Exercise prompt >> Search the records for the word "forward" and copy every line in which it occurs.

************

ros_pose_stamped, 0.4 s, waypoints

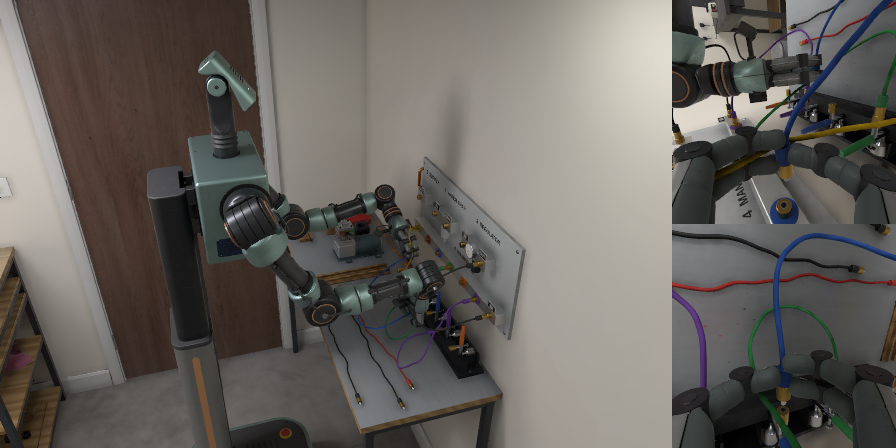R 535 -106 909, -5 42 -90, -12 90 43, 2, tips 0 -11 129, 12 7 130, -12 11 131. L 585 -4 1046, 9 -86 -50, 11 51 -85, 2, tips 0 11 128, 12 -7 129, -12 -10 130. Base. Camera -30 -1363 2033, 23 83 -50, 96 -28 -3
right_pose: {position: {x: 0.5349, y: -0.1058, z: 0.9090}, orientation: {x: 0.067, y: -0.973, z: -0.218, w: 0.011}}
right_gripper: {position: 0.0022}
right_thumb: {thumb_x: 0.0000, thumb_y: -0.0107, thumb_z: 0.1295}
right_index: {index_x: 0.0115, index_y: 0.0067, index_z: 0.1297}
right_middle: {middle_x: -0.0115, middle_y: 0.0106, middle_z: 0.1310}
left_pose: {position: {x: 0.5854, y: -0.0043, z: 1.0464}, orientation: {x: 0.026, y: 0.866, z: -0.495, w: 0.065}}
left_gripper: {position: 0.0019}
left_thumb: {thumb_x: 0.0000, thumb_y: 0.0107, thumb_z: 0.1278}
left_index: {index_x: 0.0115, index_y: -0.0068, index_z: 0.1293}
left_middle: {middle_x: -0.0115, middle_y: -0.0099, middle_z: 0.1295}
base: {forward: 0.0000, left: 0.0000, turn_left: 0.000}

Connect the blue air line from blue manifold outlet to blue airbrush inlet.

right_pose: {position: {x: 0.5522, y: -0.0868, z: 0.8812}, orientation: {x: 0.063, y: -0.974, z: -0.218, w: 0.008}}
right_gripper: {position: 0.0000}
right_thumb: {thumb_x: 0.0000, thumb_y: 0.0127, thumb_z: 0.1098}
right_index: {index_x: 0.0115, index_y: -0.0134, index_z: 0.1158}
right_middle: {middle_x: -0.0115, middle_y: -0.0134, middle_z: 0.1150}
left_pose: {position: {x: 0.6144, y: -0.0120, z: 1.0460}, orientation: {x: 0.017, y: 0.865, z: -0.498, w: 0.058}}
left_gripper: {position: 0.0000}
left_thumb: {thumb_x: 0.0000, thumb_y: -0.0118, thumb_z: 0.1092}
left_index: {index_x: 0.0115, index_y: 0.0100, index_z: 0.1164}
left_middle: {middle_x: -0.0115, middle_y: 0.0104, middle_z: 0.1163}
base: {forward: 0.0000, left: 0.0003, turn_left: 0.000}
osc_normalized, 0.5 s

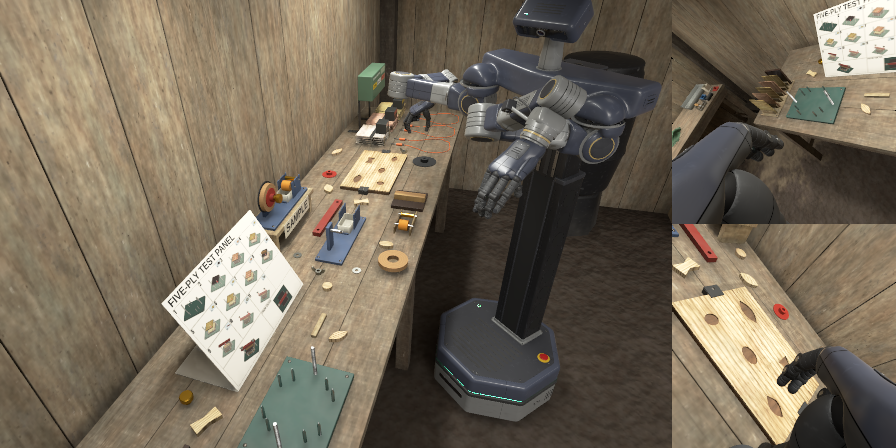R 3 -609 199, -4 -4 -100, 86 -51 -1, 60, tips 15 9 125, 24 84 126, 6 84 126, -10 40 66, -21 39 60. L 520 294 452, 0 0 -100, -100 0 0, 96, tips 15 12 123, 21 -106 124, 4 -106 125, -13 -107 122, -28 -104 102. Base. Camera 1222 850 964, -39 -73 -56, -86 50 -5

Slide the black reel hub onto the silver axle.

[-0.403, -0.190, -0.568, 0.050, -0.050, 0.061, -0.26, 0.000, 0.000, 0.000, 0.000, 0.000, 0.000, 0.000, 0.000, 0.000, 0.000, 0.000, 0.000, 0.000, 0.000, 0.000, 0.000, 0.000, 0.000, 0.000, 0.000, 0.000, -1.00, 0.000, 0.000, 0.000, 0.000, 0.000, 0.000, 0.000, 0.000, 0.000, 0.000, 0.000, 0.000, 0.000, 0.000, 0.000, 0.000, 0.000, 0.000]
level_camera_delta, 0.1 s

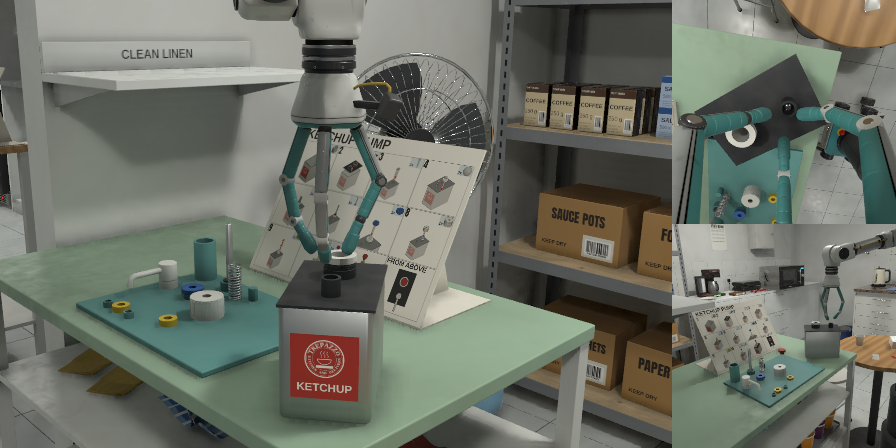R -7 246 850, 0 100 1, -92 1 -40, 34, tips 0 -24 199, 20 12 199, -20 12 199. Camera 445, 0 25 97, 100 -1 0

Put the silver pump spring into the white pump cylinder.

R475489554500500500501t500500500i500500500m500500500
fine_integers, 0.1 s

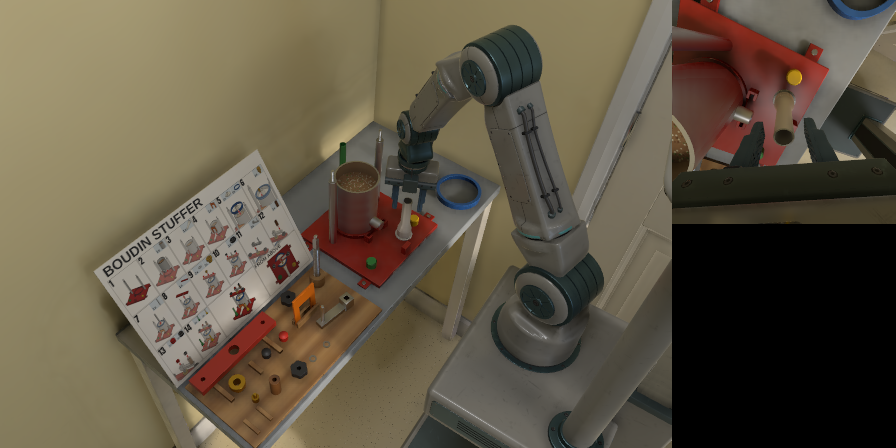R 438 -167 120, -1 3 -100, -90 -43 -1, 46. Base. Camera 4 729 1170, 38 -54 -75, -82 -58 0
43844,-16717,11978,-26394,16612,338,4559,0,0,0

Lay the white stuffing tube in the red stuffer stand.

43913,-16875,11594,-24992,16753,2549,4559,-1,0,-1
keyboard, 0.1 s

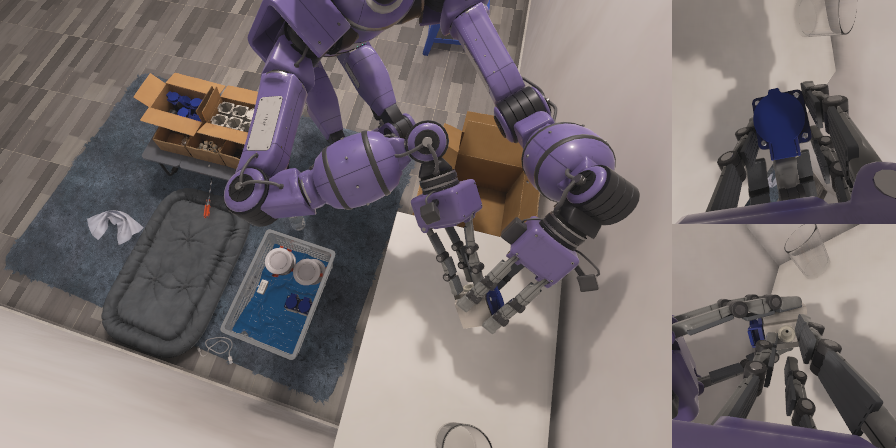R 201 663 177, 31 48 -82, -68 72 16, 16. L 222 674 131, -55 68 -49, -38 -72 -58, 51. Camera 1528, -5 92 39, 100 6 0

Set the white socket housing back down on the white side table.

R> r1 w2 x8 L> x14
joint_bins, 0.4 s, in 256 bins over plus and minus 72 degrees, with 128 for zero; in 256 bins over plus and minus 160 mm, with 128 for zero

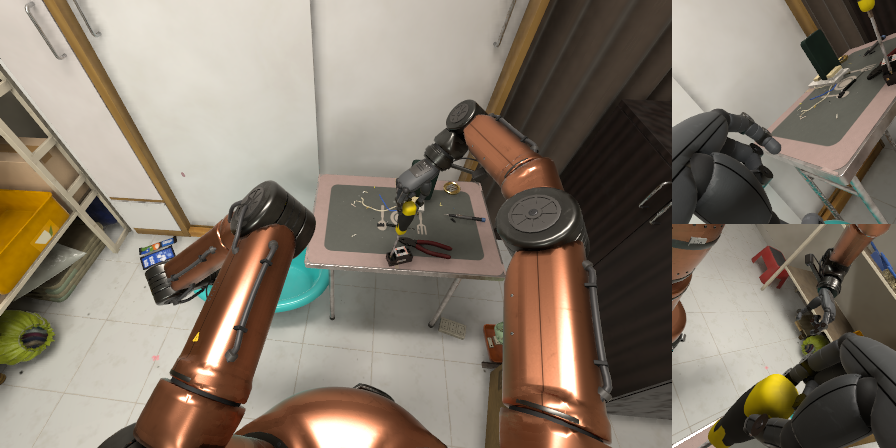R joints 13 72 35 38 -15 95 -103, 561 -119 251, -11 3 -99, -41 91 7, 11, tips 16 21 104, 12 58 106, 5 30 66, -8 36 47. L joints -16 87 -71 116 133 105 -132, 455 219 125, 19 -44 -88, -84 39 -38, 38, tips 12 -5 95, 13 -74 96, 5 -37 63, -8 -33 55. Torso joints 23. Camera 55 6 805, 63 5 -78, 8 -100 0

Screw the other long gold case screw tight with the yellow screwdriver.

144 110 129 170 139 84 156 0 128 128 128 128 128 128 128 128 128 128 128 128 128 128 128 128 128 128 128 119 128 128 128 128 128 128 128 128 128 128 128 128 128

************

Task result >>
base: {forward: 0.0000, left: 0.0000, turn_left: 0.000}
base: {forward: 0.0000, left: 0.0003, turn_left: 0.000}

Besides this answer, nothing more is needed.